From owner-freebsd-hackers@FreeBSD.ORG  Sat Aug  9 01:59:38 2014
Return-Path: <owner-freebsd-hackers@FreeBSD.ORG>
Delivered-To: freebsd-hackers@freebsd.org
Received: from mx1.freebsd.org (mx1.freebsd.org
 [IPv6:2001:1900:2254:206a::19:1])
 (using TLSv1 with cipher ADH-AES256-SHA (256/256 bits))
 (No client certificate requested)
 by hub.freebsd.org (Postfix) with ESMTPS id 4E2FB8DB
 for <freebsd-hackers@freebsd.org>; Sat,  9 Aug 2014 01:59:38 +0000 (UTC)
Received: from elf.torek.net (50-73-42-1-utah.hfc.comcastbusiness.net
 [50.73.42.1])
 (using TLSv1 with cipher DHE-RSA-AES256-SHA (256/256 bits))
 (Client did not present a certificate)
 by mx1.freebsd.org (Postfix) with ESMTPS id 2FCAE2972
 for <freebsd-hackers@freebsd.org>; Sat,  9 Aug 2014 01:59:37 +0000 (UTC)
Received: from elf.torek.net (localhost [127.0.0.1])
 by elf.torek.net (8.14.5/8.14.5) with ESMTP id s791VeDx049988
 for <freebsd-hackers@freebsd.org>; Fri, 8 Aug 2014 19:31:40 -0600 (MDT)
 (envelope-from torek@torek.net)
Message-Id: <201408090131.s791VeDx049988@elf.torek.net>
From: Chris Torek <torek@torek.net>
To: freebsd-hackers@freebsd.org
Subject: crash in bpf catchpacket() code
MIME-Version: 1.0
Content-Type: text/plain; charset="us-ascii"
Content-ID: <49986.1407547900.1@elf.torek.net>
Date: Fri, 08 Aug 2014 19:31:40 -0600
X-Greylist: Sender IP whitelisted, not delayed by milter-greylist-4.4.3
 (elf.torek.net [127.0.0.1]); Fri, 08 Aug 2014 19:31:40 -0600 (MDT)
X-BeenThere: freebsd-hackers@freebsd.org
X-Mailman-Version: 2.1.18
Precedence: list
List-Id: Technical Discussions relating to FreeBSD
 <freebsd-hackers.freebsd.org>
List-Unsubscribe: <http://lists.freebsd.org/mailman/options/freebsd-hackers>, 
 <mailto:freebsd-hackers-request@freebsd.org?subject=unsubscribe>
List-Archive: <http://lists.freebsd.org/pipermail/freebsd-hackers/>
List-Post: <mailto:freebsd-hackers@freebsd.org>
List-Help: <mailto:freebsd-hackers-request@freebsd.org?subject=help>
List-Subscribe: <http://lists.freebsd.org/mailman/listinfo/freebsd-hackers>,
 <mailto:freebsd-hackers-request@freebsd.org?subject=subscribe>
X-List-Received-Date: Sat, 09 Aug 2014 01:59:38 -0000

We saw a crash with this stack trace (I snipped out the "frame"s
here as not very useful to others, plus there's no full dump, just
a text dump backtrace and some other bits):

  bcopy() at bcopy+0x16
  bpf_mtap() at bpf_mtap+0x1d0
  ether_nh_input() at ether_nh_input+0x167
  netisr_dispatch_src() at netisr_dispatch_src+0x5e
  igb_rxeof() at igb_rxeof+0x56d
  igb_msix_que() at igb_msix_que+0x101

The bpf_mtap() pc is actually in (inlined) catchpacket(), where
we do:

	bpf_append_bytes(d, d->bd_sbuf, curlen, ...)

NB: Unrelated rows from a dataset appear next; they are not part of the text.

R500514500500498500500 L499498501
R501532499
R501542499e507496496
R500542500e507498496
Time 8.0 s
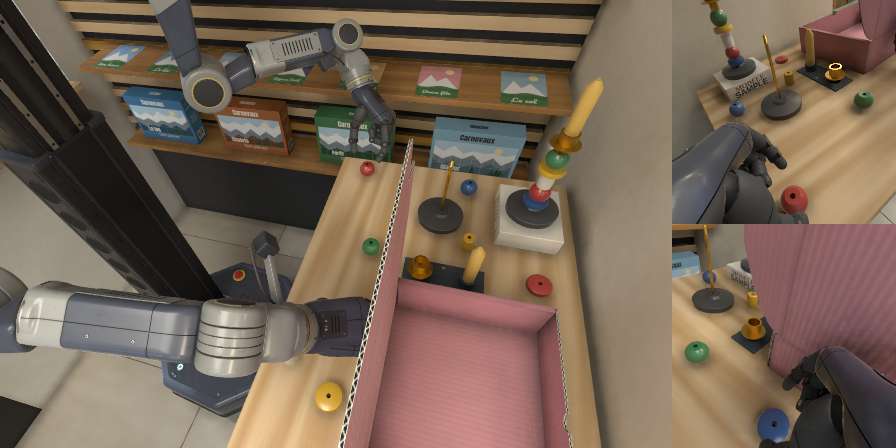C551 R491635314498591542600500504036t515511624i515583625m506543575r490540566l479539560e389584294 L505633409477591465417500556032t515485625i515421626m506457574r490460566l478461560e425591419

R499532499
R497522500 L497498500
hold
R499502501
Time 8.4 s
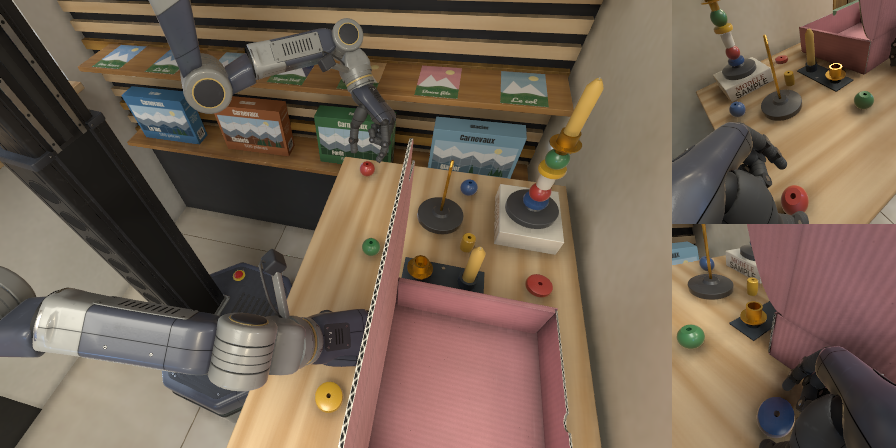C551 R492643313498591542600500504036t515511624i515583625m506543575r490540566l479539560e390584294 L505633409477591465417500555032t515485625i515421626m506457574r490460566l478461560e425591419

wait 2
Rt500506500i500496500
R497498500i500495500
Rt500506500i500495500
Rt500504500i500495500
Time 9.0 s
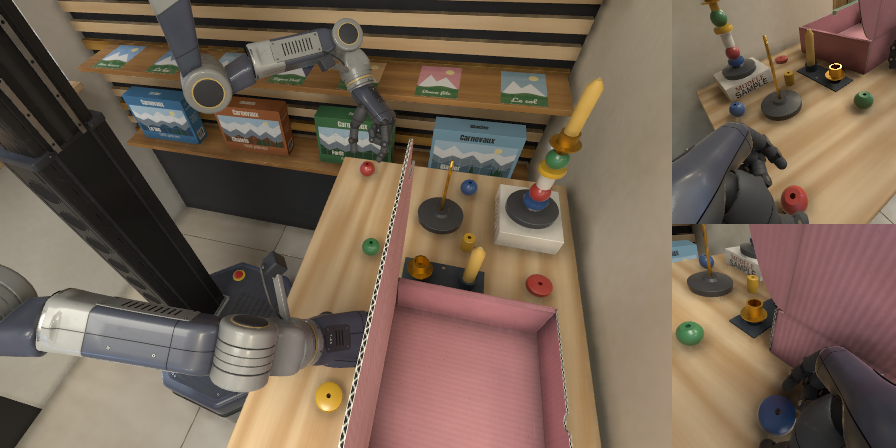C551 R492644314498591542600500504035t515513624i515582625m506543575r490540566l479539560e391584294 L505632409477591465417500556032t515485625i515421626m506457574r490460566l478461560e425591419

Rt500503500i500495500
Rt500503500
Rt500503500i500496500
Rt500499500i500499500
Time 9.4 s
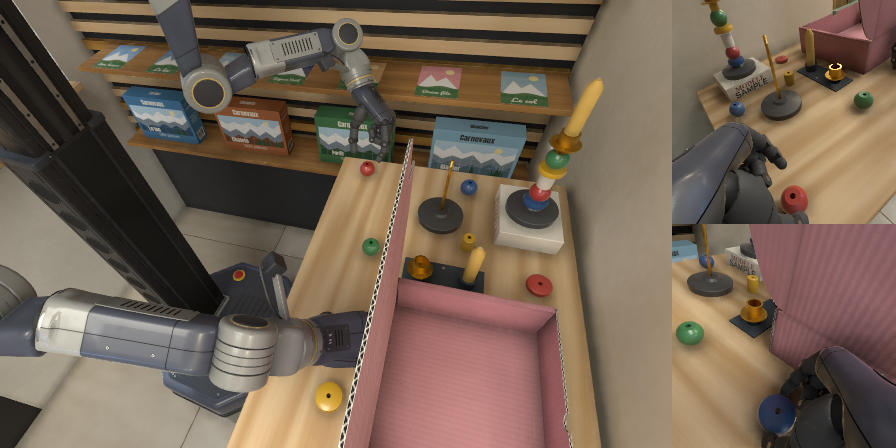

where the bd_bufmode is BPF_BUFMODE_BUFFER so this becomes
bpf_buffer_append_bytes() which becomes bcopy(), and it appears
the whole mess of calls has been inlined.

The crash clearly has a NULL d->bd_sbuf:

  bcopy+0x16:     repe movsq      (%rsi),%es:(%rdi)

  rsi  0xfffff82044dbd768
  rdi                   0

(%es is not very interesting).  This means d->bd_sbuf was NULL,
which was a bit of a mystery, as the code path starts with a lock
assertion:

	BPFD_LOCK_ASSERT(d);

and then has this bit:

		if (d->bd_fbuf == NULL) {
			/*
			 * There's no room in the store buffer, and no
			 * prospect of room, so drop the packet.  Notify
			 * the
			 * buffer model.
			 */
			bpf_buffull(d);
			++d->bd_dcount;
			return;
		}

before doing this:

		ROTATE_BUFFERS(d);

(the ROTATE causes bd_fbuf to move into bd_sbuf).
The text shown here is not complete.